In stressful situations, always favor response over reaction. Attitude means everything. Don’t let negativity cloud your actions and behavior. By conveying a positive attitude, you become more approachable. This alone will go far in promoting an environment of transparency and respect.
Getting everyone focused on a common goal of improving their collective emotional intelligence will enhance how your team communicates and resolves internal conflicts. Additionally, it gives team members the tools necessary to become more productive and proactive, regardless of the work discipline.
Given how introspective it can be to take stock of your emotional intelligence, where is the light at the end of the tunnel? What will it take to achieve real transformation?
How will I know if I’m making progress?
Depending on your current level of emotional intelligence and self-awareness, it can take time to find your flow. The good news is, not everything needs to be fixed. Start by building on your strengths.
It’s easier to track your progress in a skill where you exhibit some competency, but where room for improvement remains. So, if you’re already great at communicating with team members, challenge yourself to interact with employees or peers in other departments for a comparison.
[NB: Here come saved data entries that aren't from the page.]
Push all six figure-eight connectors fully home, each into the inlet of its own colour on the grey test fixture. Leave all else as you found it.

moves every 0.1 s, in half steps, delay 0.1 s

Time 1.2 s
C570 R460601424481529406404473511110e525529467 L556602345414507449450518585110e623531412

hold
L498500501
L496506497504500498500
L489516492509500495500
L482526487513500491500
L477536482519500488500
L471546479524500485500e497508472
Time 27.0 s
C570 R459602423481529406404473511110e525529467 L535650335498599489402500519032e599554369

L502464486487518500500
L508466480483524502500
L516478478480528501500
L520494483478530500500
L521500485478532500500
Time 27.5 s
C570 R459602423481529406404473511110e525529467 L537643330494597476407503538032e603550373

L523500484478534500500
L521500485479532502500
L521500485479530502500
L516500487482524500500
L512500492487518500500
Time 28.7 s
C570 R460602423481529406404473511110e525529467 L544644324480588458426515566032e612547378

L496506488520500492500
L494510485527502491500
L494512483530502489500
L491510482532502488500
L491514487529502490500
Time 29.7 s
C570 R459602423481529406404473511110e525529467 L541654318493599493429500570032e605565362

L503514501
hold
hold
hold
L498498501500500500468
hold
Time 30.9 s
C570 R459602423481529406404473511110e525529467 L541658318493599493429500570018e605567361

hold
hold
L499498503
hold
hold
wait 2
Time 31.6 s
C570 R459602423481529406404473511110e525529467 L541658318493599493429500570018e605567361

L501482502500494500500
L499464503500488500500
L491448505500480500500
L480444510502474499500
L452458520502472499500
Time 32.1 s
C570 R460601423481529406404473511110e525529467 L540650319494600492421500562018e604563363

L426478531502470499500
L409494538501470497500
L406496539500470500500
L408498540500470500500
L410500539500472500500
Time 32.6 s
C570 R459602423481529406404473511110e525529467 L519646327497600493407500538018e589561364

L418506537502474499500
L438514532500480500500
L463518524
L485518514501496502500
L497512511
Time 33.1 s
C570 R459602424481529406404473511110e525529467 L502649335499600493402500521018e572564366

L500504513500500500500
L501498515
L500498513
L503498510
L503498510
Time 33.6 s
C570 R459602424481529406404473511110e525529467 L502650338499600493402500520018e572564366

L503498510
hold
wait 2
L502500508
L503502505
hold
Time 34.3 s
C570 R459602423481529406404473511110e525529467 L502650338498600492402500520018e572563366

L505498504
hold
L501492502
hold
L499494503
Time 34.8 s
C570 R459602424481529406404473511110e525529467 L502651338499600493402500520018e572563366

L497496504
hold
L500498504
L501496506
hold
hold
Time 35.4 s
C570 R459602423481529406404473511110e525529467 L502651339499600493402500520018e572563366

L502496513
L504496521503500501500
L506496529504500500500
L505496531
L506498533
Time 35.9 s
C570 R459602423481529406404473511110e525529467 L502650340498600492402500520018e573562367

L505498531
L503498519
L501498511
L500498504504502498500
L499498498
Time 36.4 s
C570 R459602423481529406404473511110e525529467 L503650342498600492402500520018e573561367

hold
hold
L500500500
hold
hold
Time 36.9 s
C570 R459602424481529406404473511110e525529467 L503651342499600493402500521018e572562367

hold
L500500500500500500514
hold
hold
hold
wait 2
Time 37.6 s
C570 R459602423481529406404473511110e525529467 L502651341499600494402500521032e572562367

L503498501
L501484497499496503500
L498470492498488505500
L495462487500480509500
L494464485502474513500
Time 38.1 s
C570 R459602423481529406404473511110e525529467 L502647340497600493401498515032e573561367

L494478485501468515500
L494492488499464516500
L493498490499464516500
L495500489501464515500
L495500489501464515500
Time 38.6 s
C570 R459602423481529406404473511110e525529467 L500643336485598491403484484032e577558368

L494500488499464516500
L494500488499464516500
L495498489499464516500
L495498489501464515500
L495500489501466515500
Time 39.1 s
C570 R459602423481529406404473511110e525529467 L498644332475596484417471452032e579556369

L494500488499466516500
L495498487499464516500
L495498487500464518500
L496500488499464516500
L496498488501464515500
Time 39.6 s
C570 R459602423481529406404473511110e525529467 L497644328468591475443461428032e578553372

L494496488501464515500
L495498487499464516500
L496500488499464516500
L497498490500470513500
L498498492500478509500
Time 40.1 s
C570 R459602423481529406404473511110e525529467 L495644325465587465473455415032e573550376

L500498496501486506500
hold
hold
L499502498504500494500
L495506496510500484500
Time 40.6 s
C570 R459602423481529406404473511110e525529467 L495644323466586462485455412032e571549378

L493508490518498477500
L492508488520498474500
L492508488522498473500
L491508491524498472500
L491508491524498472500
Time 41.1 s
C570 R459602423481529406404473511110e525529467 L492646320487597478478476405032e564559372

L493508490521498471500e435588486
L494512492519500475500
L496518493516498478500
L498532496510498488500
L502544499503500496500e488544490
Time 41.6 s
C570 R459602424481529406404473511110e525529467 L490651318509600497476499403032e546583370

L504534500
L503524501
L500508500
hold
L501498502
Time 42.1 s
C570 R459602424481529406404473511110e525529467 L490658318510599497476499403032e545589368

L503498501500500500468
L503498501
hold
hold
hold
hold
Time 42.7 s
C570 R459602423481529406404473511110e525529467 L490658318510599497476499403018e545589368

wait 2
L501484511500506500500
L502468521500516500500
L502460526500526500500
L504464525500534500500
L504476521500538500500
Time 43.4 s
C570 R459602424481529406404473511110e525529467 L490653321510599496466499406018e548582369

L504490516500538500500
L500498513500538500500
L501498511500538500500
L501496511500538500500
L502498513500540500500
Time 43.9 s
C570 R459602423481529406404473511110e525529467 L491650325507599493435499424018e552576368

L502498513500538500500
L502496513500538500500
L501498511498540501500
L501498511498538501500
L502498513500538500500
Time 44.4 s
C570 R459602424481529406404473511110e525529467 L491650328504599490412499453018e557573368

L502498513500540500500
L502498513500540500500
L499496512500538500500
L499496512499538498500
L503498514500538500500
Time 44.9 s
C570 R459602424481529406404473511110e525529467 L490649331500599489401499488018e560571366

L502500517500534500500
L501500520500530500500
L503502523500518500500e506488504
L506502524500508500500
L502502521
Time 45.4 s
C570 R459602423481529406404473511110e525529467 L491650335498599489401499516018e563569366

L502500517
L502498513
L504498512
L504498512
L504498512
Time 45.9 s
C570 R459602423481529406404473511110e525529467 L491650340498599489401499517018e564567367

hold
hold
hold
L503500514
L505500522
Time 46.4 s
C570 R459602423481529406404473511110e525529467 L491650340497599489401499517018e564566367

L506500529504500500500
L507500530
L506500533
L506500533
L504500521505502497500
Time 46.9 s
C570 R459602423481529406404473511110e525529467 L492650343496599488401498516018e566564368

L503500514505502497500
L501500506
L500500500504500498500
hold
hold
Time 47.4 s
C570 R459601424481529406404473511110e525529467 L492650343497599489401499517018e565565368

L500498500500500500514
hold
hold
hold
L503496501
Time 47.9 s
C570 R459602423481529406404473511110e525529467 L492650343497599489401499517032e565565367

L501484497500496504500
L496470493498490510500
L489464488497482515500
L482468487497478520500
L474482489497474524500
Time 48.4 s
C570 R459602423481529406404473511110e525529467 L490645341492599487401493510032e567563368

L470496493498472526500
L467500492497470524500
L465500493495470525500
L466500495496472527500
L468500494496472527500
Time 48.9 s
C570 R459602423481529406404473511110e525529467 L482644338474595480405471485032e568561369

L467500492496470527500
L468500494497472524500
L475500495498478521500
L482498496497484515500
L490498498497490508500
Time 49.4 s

Seeing gradual progress in these areas will give you the confidence to tackle bigger challenges.
Of course, pushing yourself to confront the areas of weakness in your emotional intelligence will be the most revealing. If addressing confrontation or asserting authority in times of crisis is an issue, become laser focused on how you manage your emotional response in those situations.
For a gut check on the progress you’re making to improve your personal emotional intelligence, solicit the honest, unfiltered opinions of direct reports, colleagues, and supervisors at work. This can be accomplished easily and anonymously by using an online 360-degree assessment tool.
The feedback gathered through a 360-degree assessment often includes a self-evaluation, too.
The most immediate and fulfilling confirmation that your emotional intelligence is increasing will manifest itself in the growing ease (and productivity) of the day-to-day communications between you and your team. In this new normal, where working remotely is more the rule than the exception, it’s those who lead through emotional intelligence that will thrive.